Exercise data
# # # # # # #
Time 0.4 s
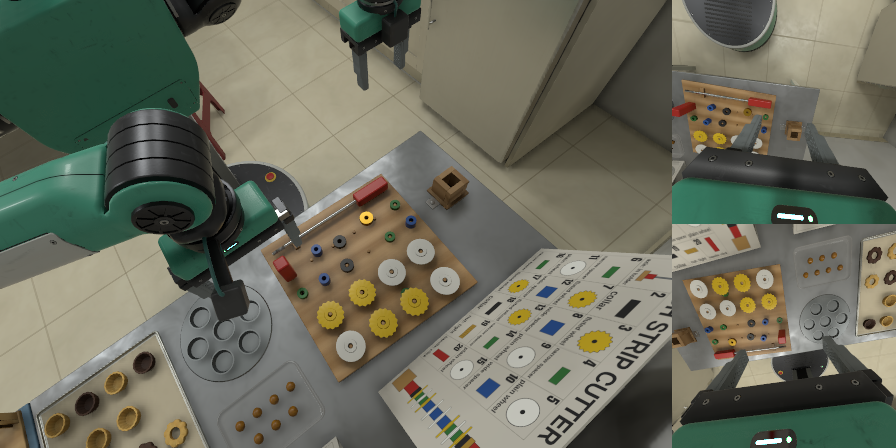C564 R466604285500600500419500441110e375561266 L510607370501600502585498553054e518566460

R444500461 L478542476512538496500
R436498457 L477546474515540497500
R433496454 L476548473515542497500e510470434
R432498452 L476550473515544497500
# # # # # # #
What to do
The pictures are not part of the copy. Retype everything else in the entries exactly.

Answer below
Time 0.4 s
C564 R466604285500600500419500441110e375561266 L510607370501600502585498553054e518566460

R444500461 L478542476512538496500
R436498457 L477546474515540497500
R433496454 L476548473515542497500e510470434
R432498452 L476550473515544497500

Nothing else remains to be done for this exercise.